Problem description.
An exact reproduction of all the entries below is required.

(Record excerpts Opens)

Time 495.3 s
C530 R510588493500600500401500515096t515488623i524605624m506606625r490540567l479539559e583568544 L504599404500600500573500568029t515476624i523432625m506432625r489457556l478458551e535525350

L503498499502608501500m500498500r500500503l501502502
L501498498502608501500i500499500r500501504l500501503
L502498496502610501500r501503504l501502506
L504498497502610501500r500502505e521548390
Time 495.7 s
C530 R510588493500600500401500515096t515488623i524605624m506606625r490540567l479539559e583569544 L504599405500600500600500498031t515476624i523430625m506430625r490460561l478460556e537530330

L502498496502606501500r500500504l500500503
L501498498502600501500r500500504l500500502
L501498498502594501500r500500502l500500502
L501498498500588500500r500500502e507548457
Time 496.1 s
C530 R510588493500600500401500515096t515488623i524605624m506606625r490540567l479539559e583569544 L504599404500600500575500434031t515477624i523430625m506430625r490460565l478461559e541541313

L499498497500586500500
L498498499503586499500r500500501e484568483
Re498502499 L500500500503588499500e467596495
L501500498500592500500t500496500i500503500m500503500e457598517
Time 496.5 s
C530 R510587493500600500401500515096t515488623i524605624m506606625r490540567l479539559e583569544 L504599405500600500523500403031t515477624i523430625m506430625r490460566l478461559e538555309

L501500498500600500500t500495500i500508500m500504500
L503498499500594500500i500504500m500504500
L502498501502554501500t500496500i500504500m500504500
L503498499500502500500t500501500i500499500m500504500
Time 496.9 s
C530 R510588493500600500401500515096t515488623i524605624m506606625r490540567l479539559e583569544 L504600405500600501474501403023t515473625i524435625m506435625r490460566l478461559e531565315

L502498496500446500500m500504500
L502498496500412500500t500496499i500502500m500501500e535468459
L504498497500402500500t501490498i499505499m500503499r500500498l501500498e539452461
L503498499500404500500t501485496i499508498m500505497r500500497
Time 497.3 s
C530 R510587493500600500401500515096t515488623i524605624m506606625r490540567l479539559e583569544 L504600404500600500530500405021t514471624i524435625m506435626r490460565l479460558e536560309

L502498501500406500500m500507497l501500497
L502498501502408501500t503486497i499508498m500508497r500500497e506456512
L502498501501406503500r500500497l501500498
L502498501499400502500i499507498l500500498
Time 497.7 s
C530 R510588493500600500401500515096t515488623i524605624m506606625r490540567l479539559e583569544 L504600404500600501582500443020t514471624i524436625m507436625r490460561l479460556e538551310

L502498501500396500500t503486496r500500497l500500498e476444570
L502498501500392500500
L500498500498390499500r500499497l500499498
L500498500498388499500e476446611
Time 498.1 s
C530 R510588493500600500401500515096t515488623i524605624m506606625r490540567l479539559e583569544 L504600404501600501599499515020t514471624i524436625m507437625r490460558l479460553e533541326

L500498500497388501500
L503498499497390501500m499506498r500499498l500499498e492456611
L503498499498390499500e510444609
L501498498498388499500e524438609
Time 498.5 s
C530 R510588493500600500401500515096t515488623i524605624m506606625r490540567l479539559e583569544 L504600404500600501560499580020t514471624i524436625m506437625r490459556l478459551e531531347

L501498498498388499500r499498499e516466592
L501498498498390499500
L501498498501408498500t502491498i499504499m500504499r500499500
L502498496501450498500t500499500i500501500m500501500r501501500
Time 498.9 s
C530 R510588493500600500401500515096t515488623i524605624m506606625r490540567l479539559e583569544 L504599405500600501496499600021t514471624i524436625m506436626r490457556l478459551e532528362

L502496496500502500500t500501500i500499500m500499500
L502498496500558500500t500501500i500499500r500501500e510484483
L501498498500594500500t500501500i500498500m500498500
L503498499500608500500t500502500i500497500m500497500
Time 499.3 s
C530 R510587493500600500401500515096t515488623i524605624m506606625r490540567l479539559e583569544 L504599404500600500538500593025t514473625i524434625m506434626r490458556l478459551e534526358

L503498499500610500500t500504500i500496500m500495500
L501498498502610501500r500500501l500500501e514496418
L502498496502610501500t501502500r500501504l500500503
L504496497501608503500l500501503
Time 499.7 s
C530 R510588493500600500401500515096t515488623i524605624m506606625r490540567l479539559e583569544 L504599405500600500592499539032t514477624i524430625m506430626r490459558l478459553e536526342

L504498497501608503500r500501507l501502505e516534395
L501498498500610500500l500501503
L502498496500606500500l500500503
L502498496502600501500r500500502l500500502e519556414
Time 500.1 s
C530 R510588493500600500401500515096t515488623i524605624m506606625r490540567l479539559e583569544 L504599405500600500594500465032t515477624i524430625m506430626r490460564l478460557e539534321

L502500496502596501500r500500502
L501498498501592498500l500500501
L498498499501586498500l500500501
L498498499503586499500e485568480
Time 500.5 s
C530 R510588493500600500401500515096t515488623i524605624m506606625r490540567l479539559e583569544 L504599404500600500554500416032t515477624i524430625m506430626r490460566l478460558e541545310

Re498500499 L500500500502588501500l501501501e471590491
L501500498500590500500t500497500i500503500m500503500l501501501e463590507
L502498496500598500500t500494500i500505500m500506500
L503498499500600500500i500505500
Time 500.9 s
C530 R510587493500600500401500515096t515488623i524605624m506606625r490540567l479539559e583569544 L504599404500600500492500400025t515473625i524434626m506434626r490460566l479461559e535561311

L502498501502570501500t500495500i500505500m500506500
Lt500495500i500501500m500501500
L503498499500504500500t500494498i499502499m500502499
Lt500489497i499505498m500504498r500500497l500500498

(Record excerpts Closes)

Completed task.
Time 495.3 s
C530 R510588493500600500401500515096t515488623i524605624m506606625r490540567l479539559e583568544 L504599404500600500573500568029t515476624i523432625m506432625r489457556l478458551e535525350

L503498499502608501500m500498500r500500503l501502502
L501498498502608501500i500499500r500501504l500501503
L502498496502610501500r501503504l501502506
L504498497502610501500r500502505e521548390
Time 495.7 s
C530 R510588493500600500401500515096t515488623i524605624m506606625r490540567l479539559e583569544 L504599405500600500600500498031t515476624i523430625m506430625r490460561l478460556e537530330

L502498496502606501500r500500504l500500503
L501498498502600501500r500500504l500500502
L501498498502594501500r500500502l500500502
L501498498500588500500r500500502e507548457
Time 496.1 s
C530 R510588493500600500401500515096t515488623i524605624m506606625r490540567l479539559e583569544 L504599404500600500575500434031t515477624i523430625m506430625r490460565l478461559e541541313

L499498497500586500500
L498498499503586499500r500500501e484568483
Re498502499 L500500500503588499500e467596495
L501500498500592500500t500496500i500503500m500503500e457598517
Time 496.5 s
C530 R510587493500600500401500515096t515488623i524605624m506606625r490540567l479539559e583569544 L504599405500600500523500403031t515477624i523430625m506430625r490460566l478461559e538555309

L501500498500600500500t500495500i500508500m500504500
L503498499500594500500i500504500m500504500
L502498501502554501500t500496500i500504500m500504500
L503498499500502500500t500501500i500499500m500504500
Time 496.9 s
C530 R510588493500600500401500515096t515488623i524605624m506606625r490540567l479539559e583569544 L504600405500600501474501403023t515473625i524435625m506435625r490460566l478461559e531565315

L502498496500446500500m500504500
L502498496500412500500t500496499i500502500m500501500e535468459
L504498497500402500500t501490498i499505499m500503499r500500498l501500498e539452461
L503498499500404500500t501485496i499508498m500505497r500500497
Time 497.3 s
C530 R510587493500600500401500515096t515488623i524605624m506606625r490540567l479539559e583569544 L504600404500600500530500405021t514471624i524435625m506435626r490460565l479460558e536560309

L502498501500406500500m500507497l501500497
L502498501502408501500t503486497i499508498m500508497r500500497e506456512
L502498501501406503500r500500497l501500498
L502498501499400502500i499507498l500500498
Time 497.7 s
C530 R510588493500600500401500515096t515488623i524605624m506606625r490540567l479539559e583569544 L504600404500600501582500443020t514471624i524436625m507436625r490460561l479460556e538551310

L502498501500396500500t503486496r500500497l500500498e476444570
L502498501500392500500
L500498500498390499500r500499497l500499498
L500498500498388499500e476446611
Time 498.1 s
C530 R510588493500600500401500515096t515488623i524605624m506606625r490540567l479539559e583569544 L504600404501600501599499515020t514471624i524436625m507437625r490460558l479460553e533541326

L500498500497388501500
L503498499497390501500m499506498r500499498l500499498e492456611
L503498499498390499500e510444609
L501498498498388499500e524438609
Time 498.5 s
C530 R510588493500600500401500515096t515488623i524605624m506606625r490540567l479539559e583569544 L504600404500600501560499580020t514471624i524436625m506437625r490459556l478459551e531531347

L501498498498388499500r499498499e516466592
L501498498498390499500
L501498498501408498500t502491498i499504499m500504499r500499500
L502498496501450498500t500499500i500501500m500501500r501501500
Time 498.9 s
C530 R510588493500600500401500515096t515488623i524605624m506606625r490540567l479539559e583569544 L504599405500600501496499600021t514471624i524436625m506436626r490457556l478459551e532528362

L502496496500502500500t500501500i500499500m500499500
L502498496500558500500t500501500i500499500r500501500e510484483
L501498498500594500500t500501500i500498500m500498500
L503498499500608500500t500502500i500497500m500497500
Time 499.3 s
C530 R510587493500600500401500515096t515488623i524605624m506606625r490540567l479539559e583569544 L504599404500600500538500593025t514473625i524434625m506434626r490458556l478459551e534526358

L503498499500610500500t500504500i500496500m500495500
L501498498502610501500r500500501l500500501e514496418
L502498496502610501500t501502500r500501504l500500503
L504496497501608503500l500501503
Time 499.7 s
C530 R510588493500600500401500515096t515488623i524605624m506606625r490540567l479539559e583569544 L504599405500600500592499539032t514477624i524430625m506430626r490459558l478459553e536526342

L504498497501608503500r500501507l501502505e516534395
L501498498500610500500l500501503
L502498496500606500500l500500503
L502498496502600501500r500500502l500500502e519556414
Time 500.1 s
C530 R510588493500600500401500515096t515488623i524605624m506606625r490540567l479539559e583569544 L504599405500600500594500465032t515477624i524430625m506430626r490460564l478460557e539534321

L502500496502596501500r500500502
L501498498501592498500l500500501
L498498499501586498500l500500501
L498498499503586499500e485568480
Time 500.5 s
C530 R510588493500600500401500515096t515488623i524605624m506606625r490540567l479539559e583569544 L504599404500600500554500416032t515477624i524430625m506430626r490460566l478460558e541545310

Re498500499 L500500500502588501500l501501501e471590491
L501500498500590500500t500497500i500503500m500503500l501501501e463590507
L502498496500598500500t500494500i500505500m500506500
L503498499500600500500i500505500
Time 500.9 s
C530 R510587493500600500401500515096t515488623i524605624m506606625r490540567l479539559e583569544 L504599404500600500492500400025t515473625i524434626m506434626r490460566l479461559e535561311

L502498501502570501500t500495500i500505500m500506500
Lt500495500i500501500m500501500
L503498499500504500500t500494498i499502499m500502499
Lt500489497i499505498m500504498r500500497l500500498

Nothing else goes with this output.